Stabiliser d’ici 2025 la superficie artificialisée par habitant

Afin d’atteindre cet objectif, trois types de leviers pourront être mobilisés.

Premièrement, les règles d’aménagement et d’urbanisme établies à l’échelon de chaque région ; dans cet esprit, les directives territoriales d’aménagement et de développement durables pourraient être rendues prescriptives, à l’instar du schéma directeur de la région d’Île-de-France. Deuxièmement, le recours au levier fiscal en combinant mesures incitatives à la densification et mesures désincitatives à l’étalement urbain. Troisièmement, le soutien à la recherche et à l’expérimentation pour un urbanisme plus compact. Naturellement, cette politique de lutte contre l’artificialisation devra prendre en compte les besoins sociaux. À cet égard, il sera essentiel de distinguer l’évolution des sols destinés aux logements des autres sols artificialisés. Les premiers pourront continuer à progresser de manière à tenir compte de la croissance démographique et de l’évolution de nos modes de vie ; les seconds devront être en priorité contenus.

La France dans dix ans

LES INDICATEURS D’UN DÉVELOPPEMENT RESPONSABLE

Une dette publique ramenée à 75 % du PIB. Malgré les efforts engagés depuis 2010, la dette publique dépassera 95 % du PIB en 2014, alors qu’elle n’atteignait que 64 % du PIB en 2006. Cette progression n’est pas soutenable : elle induit un risque de refinancement dans les années à venir, elle menace notre souveraineté, elle nous exposerait à un risque accru pour l’emploi, la croissance et l’innovation en cas de choc récessif. La stratégie de finances publiques doit être cohérente avec une réduction du ratio de dette publique à 75 % du PIB en 2025.

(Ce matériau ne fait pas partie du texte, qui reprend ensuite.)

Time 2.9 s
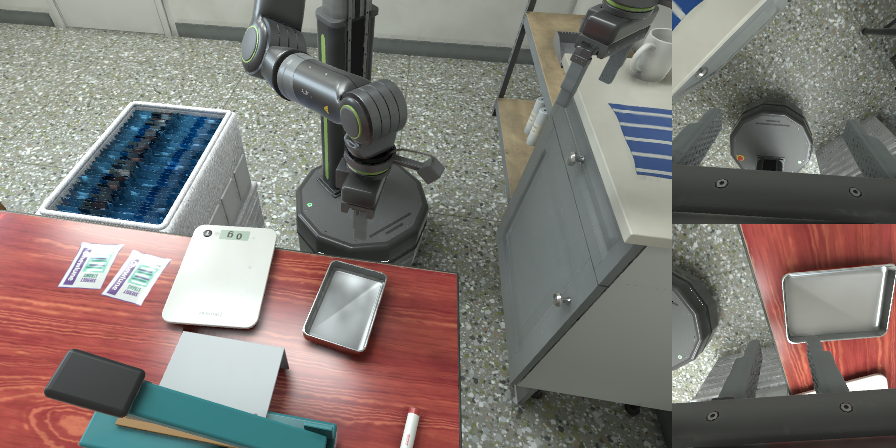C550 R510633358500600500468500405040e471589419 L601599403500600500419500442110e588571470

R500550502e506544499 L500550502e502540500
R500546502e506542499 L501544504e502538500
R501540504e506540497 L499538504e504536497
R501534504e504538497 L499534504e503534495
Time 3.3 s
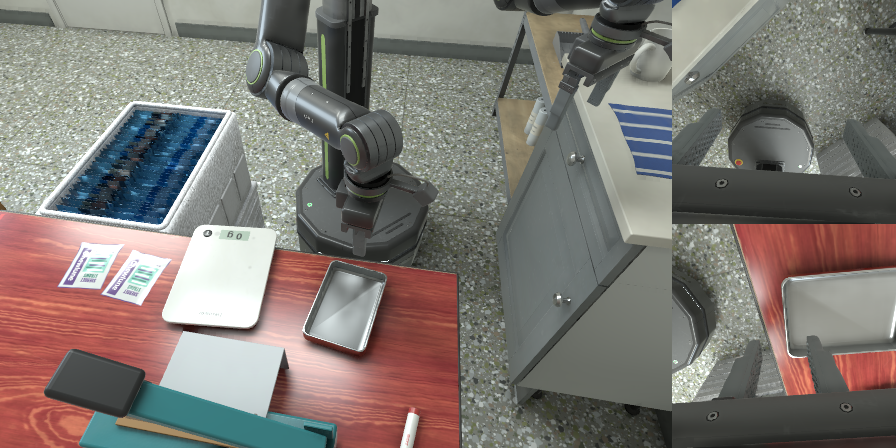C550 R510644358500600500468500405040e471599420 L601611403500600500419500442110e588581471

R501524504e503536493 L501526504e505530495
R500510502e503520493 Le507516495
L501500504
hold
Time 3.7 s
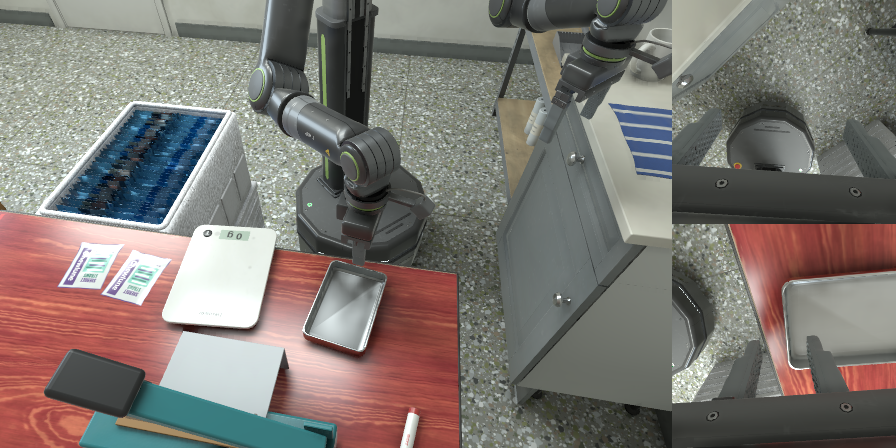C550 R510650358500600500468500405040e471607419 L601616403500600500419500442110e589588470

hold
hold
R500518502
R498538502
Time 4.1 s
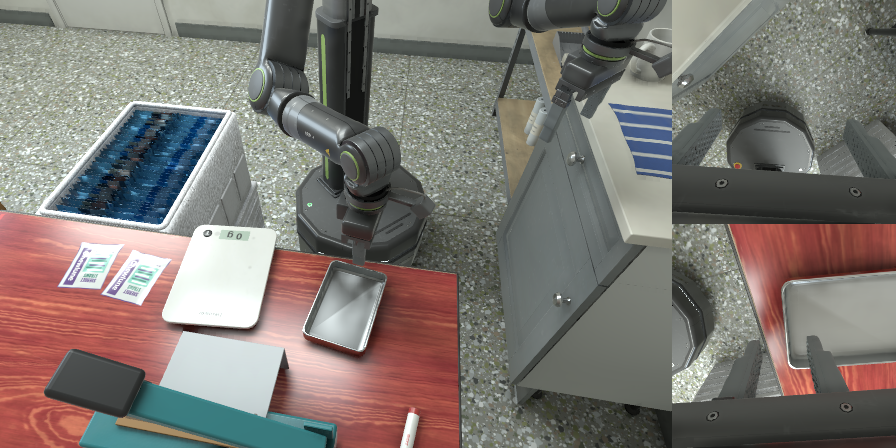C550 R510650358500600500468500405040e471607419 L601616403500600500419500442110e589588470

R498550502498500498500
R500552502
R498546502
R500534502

48,8 % du PIB pour les dépenses publiques primaires. Les dépenses publiques primaires (hors intérêt de la dette) ont atteint 54,8 % du PIB en 2013.

C’est au moins 12 points de plus qu’en Allemagne, 7 points de plus qu’en moyenne dans la zone euro. L’objectif est de diminuer ce taux de 6 points d’ici 2025.

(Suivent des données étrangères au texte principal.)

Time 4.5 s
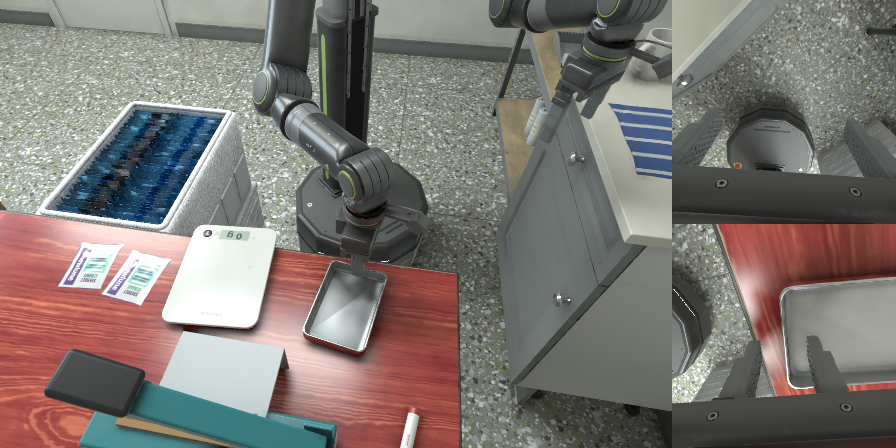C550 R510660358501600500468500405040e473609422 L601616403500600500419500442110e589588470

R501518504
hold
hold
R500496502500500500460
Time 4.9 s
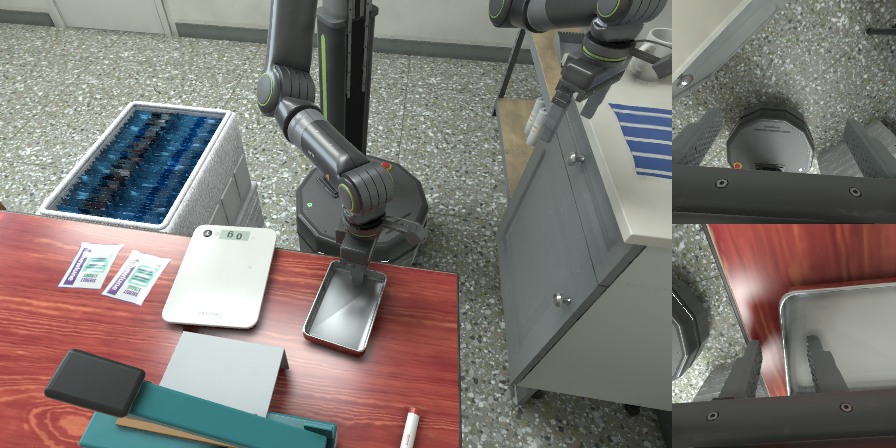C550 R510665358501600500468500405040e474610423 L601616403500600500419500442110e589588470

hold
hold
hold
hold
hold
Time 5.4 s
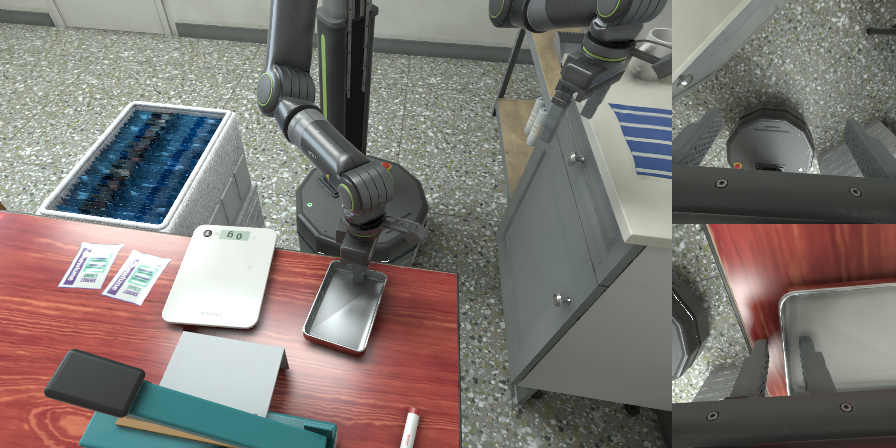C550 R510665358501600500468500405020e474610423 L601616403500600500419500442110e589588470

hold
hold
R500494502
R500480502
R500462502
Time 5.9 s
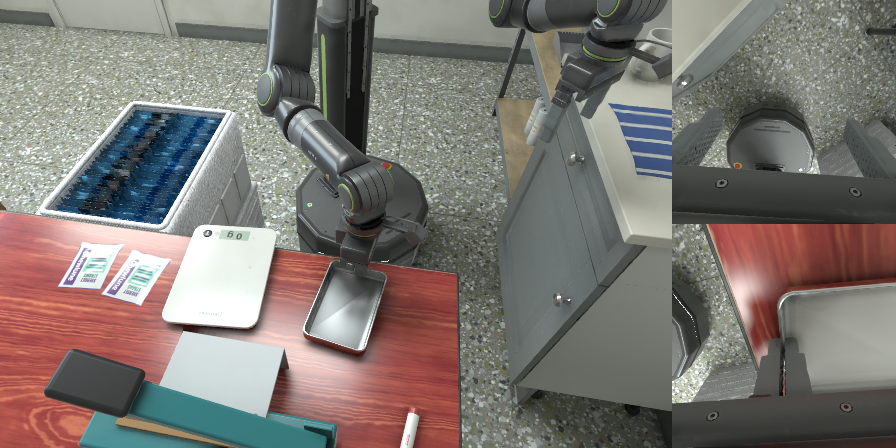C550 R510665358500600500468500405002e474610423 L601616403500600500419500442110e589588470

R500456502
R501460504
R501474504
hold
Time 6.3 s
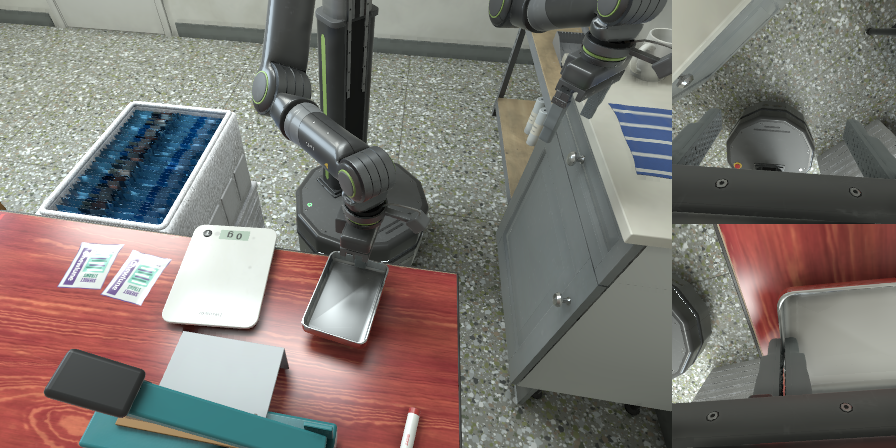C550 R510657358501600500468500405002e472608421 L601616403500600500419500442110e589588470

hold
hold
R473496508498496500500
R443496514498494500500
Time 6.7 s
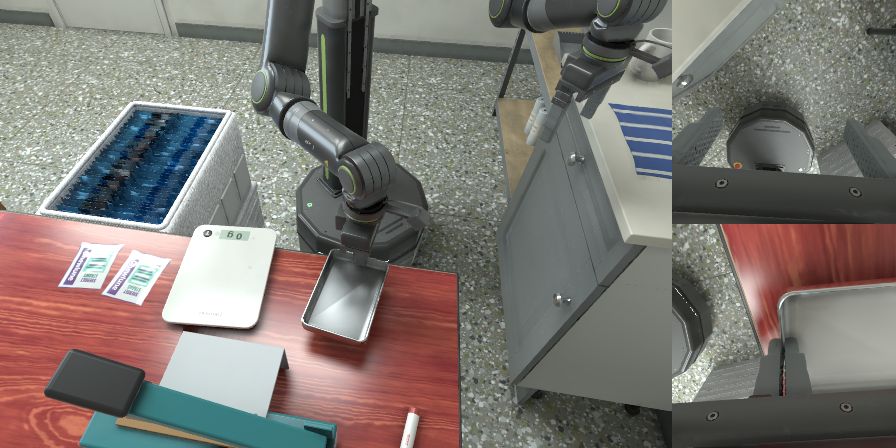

Des émissions nationales de gaz à effet de serre réduites de 30 %1. De 1990 à 2011, la France a réduit de 12 % ses émissions nationales de gaz à effet de serre. Malgré ces efforts, son empreinte carbone – qui tient aussi compte des émissions importées – a augmenté : + 10 % sur la période. Il faut donc accentuer les efforts de maîtrise des émissions. D’ici 2030, et au vu des objectifs de réduction qui seront fixés par le Conseil européen, les émissions nationales devront avoir diminué de 30 %.

(1) Cet objectif de diminution de 30 % à horizon 2030 (et non 2025) par rapport aux émissions de 2011 devra être ajusté de manière à être cohérent avec le prochain paquet climat-énergie de la Commission européenne.

Une progression de l’artificialisation du territoire réduite de moitié. Ces dernières années, ce sont en moyenne près de 200 hectares du territoire qui sont artificialisés par jour. Ce rythme est deux fois supérieur à la croissance de la population. L’objectif est de plafonner le rythme d’artificialisation du territoire au niveau de celui de la croissance de la population d’ici 2025. Cela implique de ramener à moins de 100 hectares la surface artificialisée chaque jour.